步态和平衡疾病是老年人跌倒最常见的原因之一。最近的临床研究 确定一种新型的微血管病因，该病因促成了较早的步态异常：脑微血管 出血（CMHS）。在古老的高血压中，高血压是CMHS的主要危险因素，这与 小型脑内视频的破裂和逐渐损害神经元功能。虽然CMH会影响一个 三分之一的老年人，他们的发病机理仍然完全晦涩难懂，没有治疗性介入 可用于预防。该应用的中心假设，即高血压加剧了Mito- 老化的脑血管中的软骨氧化物应激，导致MMP激活，胶原蛋白降解和 细胞外基质的重塑，促进微血管脆弱。由此产生的CMHS损害了精细电机芯 - 讨论，促进步态和平衡异常。我们基于此假设的预测是 线粒体氧化应激或MMP激活的抑制将保护脑血管的结构完整性 防止CMHS的发展，并保留衰老中的正常收集和平衡功能。基于我们的前 在该领域和我们的初步数据中，我们的潮流经验，我们可以使用Innova-的良好位置检验我们的假设 CMHS的Tive小鼠模型和小鼠步态分析的高级方法。
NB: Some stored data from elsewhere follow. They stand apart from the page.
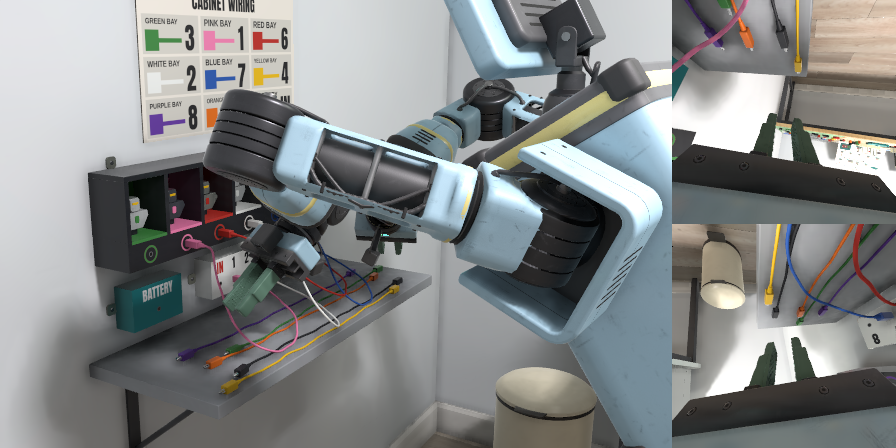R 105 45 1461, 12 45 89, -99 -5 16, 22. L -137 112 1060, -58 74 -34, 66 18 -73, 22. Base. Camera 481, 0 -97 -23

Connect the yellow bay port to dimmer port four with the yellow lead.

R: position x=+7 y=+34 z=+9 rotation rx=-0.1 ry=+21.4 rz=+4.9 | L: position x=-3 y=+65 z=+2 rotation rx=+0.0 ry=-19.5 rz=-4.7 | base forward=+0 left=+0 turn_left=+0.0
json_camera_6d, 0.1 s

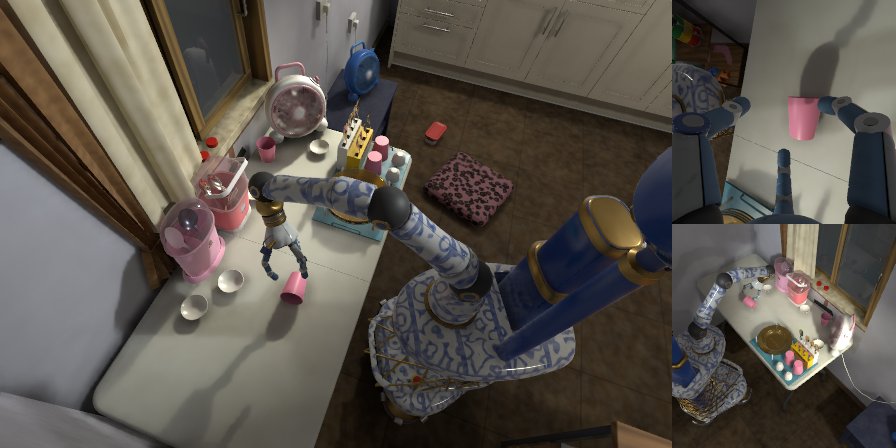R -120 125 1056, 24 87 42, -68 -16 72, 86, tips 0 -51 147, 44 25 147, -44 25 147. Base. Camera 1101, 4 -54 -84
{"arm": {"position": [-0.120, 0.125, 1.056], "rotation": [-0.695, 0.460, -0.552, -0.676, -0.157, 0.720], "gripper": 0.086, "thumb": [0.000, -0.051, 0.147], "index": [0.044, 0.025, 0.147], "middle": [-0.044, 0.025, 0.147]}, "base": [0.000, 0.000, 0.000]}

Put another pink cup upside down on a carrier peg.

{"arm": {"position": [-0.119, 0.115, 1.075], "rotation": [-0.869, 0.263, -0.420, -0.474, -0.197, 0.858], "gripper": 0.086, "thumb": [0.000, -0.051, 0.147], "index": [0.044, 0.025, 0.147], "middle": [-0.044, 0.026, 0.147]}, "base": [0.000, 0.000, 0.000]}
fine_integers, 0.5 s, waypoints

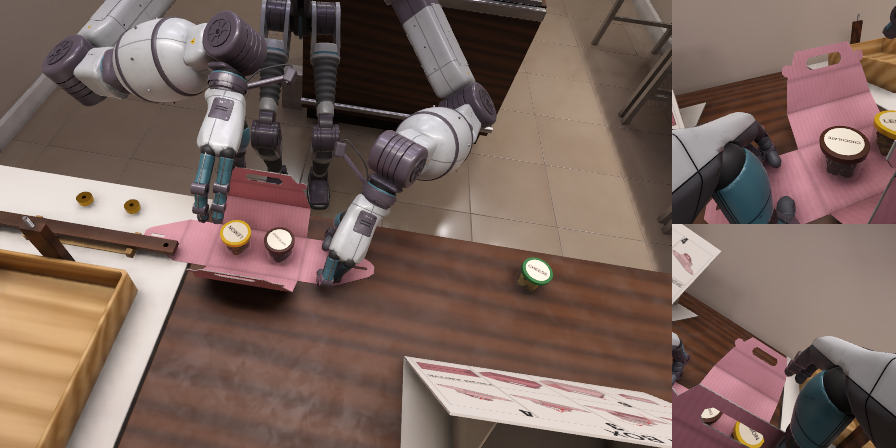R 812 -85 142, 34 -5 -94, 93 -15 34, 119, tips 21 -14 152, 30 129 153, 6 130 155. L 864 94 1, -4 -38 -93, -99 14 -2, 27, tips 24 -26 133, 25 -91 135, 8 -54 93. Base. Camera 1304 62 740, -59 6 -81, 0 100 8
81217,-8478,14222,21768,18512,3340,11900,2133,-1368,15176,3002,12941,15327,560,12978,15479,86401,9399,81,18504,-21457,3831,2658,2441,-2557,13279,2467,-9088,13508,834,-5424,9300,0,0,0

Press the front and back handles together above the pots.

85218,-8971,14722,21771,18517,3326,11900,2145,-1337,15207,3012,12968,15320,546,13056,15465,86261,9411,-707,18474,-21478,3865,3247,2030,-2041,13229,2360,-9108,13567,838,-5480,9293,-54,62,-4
具体目的：1）确定如何 CMHS的数量，大小和定位会影响老年小鼠的步态和平衡功能。拟议的研究将 使用新颖，敏感和翻译高度相关的方法来表征与CMH相关的分形异常 步态周期的特性，并建立CMHS和步态的严重性，数量和定位之间的联系 老年小鼠异常。 GIT异常对CMH相关认知障碍的预测能力将 因此可以确定。 2）确定年龄相关的细胞外基质组成，MMP激活和 CMHS相关。我们的假设是衰老加剧了MMP的激活，胶原蛋白降解和重塑 细胞外基质，促进微血管脆弱和CMH。 3）确定线粒体氧的作用 在衰老中对CMHS的敏感性增加的特性应力。我们的假设是过氧化氢酶焦油的过表达 在脑结构完整性上使用线粒体靶向抗氧化剂的线粒体或治疗大脑的结构完整性 船只。拟议的研究将共同​​确定一种基本机制，负责与年龄有关 CMHS的促进，因此血管诱导的神经系统缺陷 - 线粒体衍生的ROS。 脑血管结构完整性的生产和结果降解。这些结果将有一个 重要的积极影响，因为它们将使我们能够发展出小说，翻译相关的介入 预防CMHS的策略，保护聚集和平衡功能。

项目成果

Traumatic brain injury-induced cerebral microbleeds in the elderly.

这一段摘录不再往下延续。